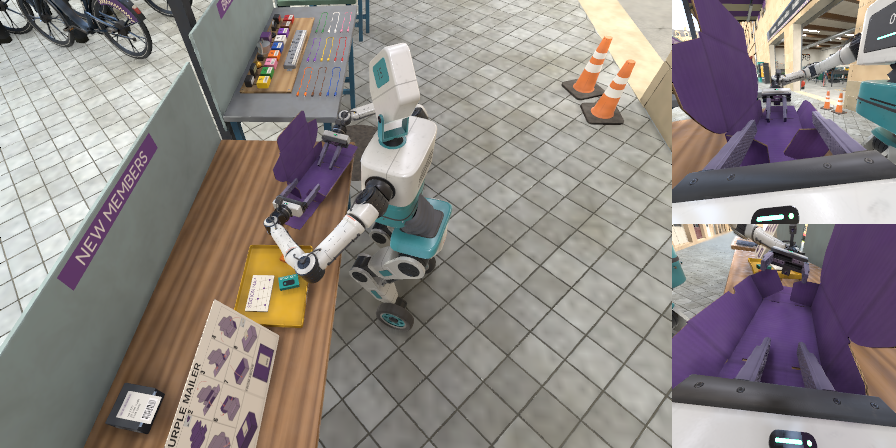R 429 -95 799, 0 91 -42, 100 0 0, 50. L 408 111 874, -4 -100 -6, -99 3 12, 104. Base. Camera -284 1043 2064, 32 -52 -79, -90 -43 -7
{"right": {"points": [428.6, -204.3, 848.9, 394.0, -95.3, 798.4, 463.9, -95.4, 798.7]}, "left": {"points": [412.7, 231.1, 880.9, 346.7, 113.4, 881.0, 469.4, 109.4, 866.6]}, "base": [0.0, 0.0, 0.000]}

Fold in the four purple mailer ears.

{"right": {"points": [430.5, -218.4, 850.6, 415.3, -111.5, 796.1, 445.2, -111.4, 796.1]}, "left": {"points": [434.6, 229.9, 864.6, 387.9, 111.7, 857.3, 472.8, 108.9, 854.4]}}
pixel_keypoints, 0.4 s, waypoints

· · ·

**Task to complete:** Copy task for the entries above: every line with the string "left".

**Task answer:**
{"right": {"points": [428.6, -204.3, 848.9, 394.0, -95.3, 798.4, 463.9, -95.4, 798.7]}, "left": {"points": [412.7, 231.1, 880.9, 346.7, 113.4, 881.0, 469.4, 109.4, 866.6]}, "base": [0.0, 0.0, 0.000]}
{"right": {"points": [430.5, -218.4, 850.6, 415.3, -111.5, 796.1, 445.2, -111.4, 796.1]}, "left": {"points": [434.6, 229.9, 864.6, 387.9, 111.7, 857.3, 472.8, 108.9, 854.4]}}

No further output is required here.